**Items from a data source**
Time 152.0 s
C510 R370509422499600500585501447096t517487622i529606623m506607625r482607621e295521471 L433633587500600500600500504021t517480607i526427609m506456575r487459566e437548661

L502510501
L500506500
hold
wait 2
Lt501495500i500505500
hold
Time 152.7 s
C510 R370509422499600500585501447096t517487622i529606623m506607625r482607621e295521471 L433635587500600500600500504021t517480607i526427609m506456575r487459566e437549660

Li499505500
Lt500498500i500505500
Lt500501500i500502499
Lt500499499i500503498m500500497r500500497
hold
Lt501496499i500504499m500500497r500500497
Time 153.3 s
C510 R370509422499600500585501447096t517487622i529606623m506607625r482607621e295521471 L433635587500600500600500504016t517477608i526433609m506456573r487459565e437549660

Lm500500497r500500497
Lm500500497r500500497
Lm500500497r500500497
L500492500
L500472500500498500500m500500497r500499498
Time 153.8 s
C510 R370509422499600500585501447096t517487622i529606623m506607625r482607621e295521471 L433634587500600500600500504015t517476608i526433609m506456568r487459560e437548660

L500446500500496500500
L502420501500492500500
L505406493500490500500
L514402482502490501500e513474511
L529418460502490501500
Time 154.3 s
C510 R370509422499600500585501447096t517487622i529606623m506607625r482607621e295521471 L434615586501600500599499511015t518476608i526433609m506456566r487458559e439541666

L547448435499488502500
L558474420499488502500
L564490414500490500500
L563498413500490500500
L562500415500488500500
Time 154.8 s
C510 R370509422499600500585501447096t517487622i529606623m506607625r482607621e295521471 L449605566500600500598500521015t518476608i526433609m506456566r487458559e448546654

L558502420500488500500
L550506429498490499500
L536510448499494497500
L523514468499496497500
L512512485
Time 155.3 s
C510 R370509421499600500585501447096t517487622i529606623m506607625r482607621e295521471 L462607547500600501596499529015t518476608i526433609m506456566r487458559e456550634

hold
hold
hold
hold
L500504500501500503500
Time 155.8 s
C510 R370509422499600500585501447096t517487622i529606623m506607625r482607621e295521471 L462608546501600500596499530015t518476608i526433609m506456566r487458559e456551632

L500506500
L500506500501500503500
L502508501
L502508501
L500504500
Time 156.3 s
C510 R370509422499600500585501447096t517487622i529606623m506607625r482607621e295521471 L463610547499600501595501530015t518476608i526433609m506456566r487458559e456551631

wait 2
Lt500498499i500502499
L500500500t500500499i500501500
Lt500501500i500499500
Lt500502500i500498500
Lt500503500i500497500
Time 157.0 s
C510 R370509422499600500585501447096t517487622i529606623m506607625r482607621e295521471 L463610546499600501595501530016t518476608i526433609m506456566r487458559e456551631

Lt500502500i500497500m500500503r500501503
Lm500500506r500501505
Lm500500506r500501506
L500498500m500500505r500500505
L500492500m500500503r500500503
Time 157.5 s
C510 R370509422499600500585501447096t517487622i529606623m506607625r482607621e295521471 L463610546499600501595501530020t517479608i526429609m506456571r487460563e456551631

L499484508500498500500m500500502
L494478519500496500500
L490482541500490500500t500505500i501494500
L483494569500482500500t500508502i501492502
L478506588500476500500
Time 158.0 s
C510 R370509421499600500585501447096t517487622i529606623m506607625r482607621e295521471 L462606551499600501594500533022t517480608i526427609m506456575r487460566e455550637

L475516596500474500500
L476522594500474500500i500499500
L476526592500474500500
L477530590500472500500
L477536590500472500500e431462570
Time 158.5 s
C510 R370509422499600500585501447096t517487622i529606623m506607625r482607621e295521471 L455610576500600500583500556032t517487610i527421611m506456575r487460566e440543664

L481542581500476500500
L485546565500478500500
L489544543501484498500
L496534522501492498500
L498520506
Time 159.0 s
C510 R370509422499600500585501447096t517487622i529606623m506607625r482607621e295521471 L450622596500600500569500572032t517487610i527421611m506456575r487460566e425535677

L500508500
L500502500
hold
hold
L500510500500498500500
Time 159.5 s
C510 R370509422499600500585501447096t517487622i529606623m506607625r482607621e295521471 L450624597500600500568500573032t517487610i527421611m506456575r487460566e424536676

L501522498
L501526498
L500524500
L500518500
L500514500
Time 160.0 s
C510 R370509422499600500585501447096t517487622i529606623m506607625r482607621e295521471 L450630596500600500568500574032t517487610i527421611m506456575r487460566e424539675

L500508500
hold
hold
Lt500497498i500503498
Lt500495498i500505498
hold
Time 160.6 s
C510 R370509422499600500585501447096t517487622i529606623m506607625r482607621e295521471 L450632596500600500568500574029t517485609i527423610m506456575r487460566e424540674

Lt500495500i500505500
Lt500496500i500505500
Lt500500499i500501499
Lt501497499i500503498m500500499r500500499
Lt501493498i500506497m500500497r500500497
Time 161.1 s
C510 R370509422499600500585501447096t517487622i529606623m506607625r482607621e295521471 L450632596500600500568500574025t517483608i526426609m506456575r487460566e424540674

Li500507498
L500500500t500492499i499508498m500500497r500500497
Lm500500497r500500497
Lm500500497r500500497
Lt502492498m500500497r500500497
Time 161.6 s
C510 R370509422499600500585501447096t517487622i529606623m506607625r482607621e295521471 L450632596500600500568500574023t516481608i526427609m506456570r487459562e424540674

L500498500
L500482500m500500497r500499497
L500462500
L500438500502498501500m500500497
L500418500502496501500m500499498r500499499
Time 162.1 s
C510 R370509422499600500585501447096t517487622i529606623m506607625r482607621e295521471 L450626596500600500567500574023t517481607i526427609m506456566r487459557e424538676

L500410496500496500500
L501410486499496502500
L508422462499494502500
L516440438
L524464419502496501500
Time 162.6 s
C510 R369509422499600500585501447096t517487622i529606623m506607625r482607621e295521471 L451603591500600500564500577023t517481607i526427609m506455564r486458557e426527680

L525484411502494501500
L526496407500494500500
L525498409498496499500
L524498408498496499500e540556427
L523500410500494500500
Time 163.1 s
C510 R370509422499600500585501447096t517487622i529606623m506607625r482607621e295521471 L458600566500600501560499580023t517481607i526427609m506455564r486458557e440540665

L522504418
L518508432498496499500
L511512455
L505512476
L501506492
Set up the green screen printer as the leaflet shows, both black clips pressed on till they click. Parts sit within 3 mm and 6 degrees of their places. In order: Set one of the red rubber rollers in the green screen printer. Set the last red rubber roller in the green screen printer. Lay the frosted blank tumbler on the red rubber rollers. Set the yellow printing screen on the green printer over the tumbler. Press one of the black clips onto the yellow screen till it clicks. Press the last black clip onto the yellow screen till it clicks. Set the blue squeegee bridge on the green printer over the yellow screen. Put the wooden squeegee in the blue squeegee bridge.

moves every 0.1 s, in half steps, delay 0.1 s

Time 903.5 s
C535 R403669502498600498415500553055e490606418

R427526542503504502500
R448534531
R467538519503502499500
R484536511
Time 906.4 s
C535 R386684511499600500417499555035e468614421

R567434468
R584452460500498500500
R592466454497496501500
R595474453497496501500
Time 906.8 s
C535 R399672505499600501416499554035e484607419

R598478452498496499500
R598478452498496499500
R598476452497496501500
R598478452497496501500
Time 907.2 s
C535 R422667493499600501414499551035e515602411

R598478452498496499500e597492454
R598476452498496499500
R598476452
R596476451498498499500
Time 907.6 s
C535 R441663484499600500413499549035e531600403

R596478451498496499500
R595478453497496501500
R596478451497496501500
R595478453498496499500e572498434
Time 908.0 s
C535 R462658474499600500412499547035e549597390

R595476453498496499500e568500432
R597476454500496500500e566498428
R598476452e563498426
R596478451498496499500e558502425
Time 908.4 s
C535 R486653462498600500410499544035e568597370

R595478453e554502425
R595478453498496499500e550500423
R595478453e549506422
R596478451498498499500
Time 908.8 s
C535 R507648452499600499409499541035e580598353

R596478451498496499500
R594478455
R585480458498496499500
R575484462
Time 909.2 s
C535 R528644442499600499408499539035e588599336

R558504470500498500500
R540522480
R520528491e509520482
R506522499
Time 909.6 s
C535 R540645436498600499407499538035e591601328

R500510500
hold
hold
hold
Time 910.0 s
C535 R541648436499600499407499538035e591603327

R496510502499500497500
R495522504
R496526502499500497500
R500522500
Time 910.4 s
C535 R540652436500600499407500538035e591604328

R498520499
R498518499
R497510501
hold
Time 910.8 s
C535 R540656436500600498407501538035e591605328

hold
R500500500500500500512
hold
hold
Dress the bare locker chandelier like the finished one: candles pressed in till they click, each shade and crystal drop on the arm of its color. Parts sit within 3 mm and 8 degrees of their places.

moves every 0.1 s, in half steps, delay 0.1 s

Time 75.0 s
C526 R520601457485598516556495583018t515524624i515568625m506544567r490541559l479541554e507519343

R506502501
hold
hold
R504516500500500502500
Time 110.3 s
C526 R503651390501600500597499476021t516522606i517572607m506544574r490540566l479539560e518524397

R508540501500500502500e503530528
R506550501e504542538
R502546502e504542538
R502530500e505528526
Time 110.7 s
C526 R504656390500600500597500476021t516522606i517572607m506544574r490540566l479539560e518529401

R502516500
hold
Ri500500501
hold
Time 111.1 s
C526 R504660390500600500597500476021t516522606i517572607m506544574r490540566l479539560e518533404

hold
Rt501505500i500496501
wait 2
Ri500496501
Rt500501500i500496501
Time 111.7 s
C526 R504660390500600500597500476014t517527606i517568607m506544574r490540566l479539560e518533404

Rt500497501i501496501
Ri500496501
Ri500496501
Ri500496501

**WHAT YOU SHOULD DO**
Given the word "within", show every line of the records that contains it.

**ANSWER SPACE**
Set up the green screen printer as the leaflet shows, both black clips pressed on till they click. Parts sit within 3 mm and 6 degrees of their places. In order: Set one of the red rubber rollers in the green screen printer. Set the last red rubber roller in the green screen printer. Lay the frosted blank tumbler on the red rubber rollers. Set the yellow printing screen on the green printer over the tumbler. Press one of the black clips onto the yellow screen till it clicks. Press the last black clip onto the yellow screen till it clicks. Set the blue squeegee bridge on the green printer over the yellow screen. Put the wooden squeegee in the blue squeegee bridge.
Dress the bare locker chandelier like the finished one: candles pressed in till they click, each shade and crystal drop on the arm of its color. Parts sit within 3 mm and 8 degrees of their places.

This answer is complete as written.